For seven long months, they were silenced. Alejandro Henríquez, a dedicated environmental lawyer, and Pastor José Ángel Pérez, a pillar of his rural community, languished in a Salvadoran prison. Their crime? Daring to peacefully protest the impending eviction of over 300 families from the El Bosque agricultural cooperative.
The protest, a desperate plea for help, targeted President Nayib Bukele directly. Families, facing displacement, staged a sit-in near the president’s residence, hoping to capture his attention and secure a lifeline. Instead, they met with force – military police dispersing the demonstration with pepper spray, targeting even women and children.
Pastor Pérez was the first to be arrested, seized during the chaotic dispersal on May 12th. The following day, Henríquez, providing legal counsel to the cooperative, was also detained. The message was chillingly clear: dissent would not be tolerated.

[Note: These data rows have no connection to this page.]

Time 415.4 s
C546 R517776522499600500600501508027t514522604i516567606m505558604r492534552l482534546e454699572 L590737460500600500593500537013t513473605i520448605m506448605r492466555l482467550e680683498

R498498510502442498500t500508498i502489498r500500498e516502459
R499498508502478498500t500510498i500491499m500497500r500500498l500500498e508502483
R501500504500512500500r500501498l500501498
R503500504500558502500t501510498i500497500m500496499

Their release, finally secured through an “abbreviated criminal procedure,” felt less like justice and more like a strategic retreat. Facing a system seemingly determined to silence them, they accepted a plea deal – three years of probation, including a travel ban and restrictions on future protests – to regain their freedom. It was a bitter compromise, a concession made in the absence of any genuine investigation.

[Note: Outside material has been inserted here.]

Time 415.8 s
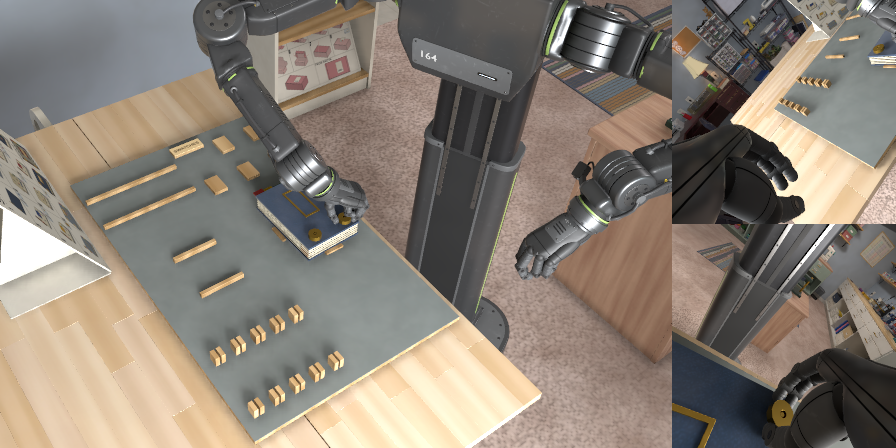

Defense attorney Oswaldo Feusier revealed the stark reality: exculpatory evidence was ignored, witnesses were never interviewed. The prosecution, he explained, simply wanted a conviction, and this procedure allowed them to achieve it. Neither man admitted guilt, and the charges themselves, Feusier argued, did not constitute a crime.

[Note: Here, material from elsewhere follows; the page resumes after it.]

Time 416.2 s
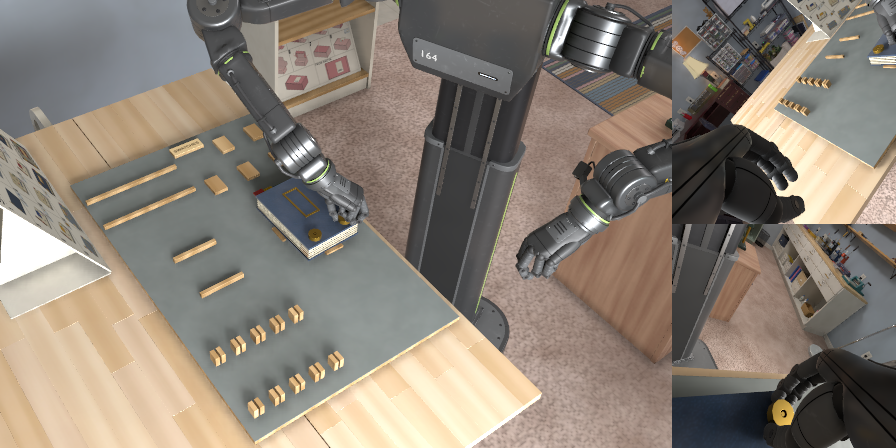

Emerging from the Integrated Judicial Center, Pastor Pérez expressed profound gratitude. “It is the greatest blessing,” he said, acknowledging the support that sustained him through the ordeal. His relief was palpable, a testament to the power of collective hope.
Henríquez, though free, remains restricted. Barred from participating in public demonstrations for three years, he vowed to continue his fight. “I will undoubtedly continue defending human rights and supporting communities that suffer land and water dispossession,” he declared, his resolve unbroken.
The international community has condemned the arrests as a blatant attack on freedom of expression. Amnesty International labeled Henríquez and Pérez “prisoners of conscience,” highlighting their imprisonment as a direct consequence of exercising their fundamental right to peaceful protest.
However, their release is only a partial victory. Amnesty International points to others – Ruth López, Fidel Zavala, and Enrique Anaya – still facing criminalization for speaking out against the government. The crackdown on dissent continues.
The roots of the conflict run deep, tracing back to El Salvador’s agrarian reform in the 1980s. The El Bosque cooperative was born from a promise of land redistribution, a chance for farming families to build a better future. But decades later, allegations of fraud and land grabbing by a company called Proyectos e Inversiones (PROYIN S.A. de C.V.) threaten to undo that progress.
Adding to the pressure, President Bukele has targeted civil society organizations, blaming them for the El Bosque protest and pushing through a controversial “Foreign Agents Law.” This legislation, imposing hefty taxes and restrictions on funding, aims to silence critical voices and force organizations into closure.
The case of Alejandro Henríquez and Pastor José Ángel Pérez is a stark warning. It reveals a disturbing trend of repression, a chilling attempt to stifle dissent and control the narrative in El Salvador. Their freedom is a victory, but the fight for justice, for the right to peaceful protest, is far from over.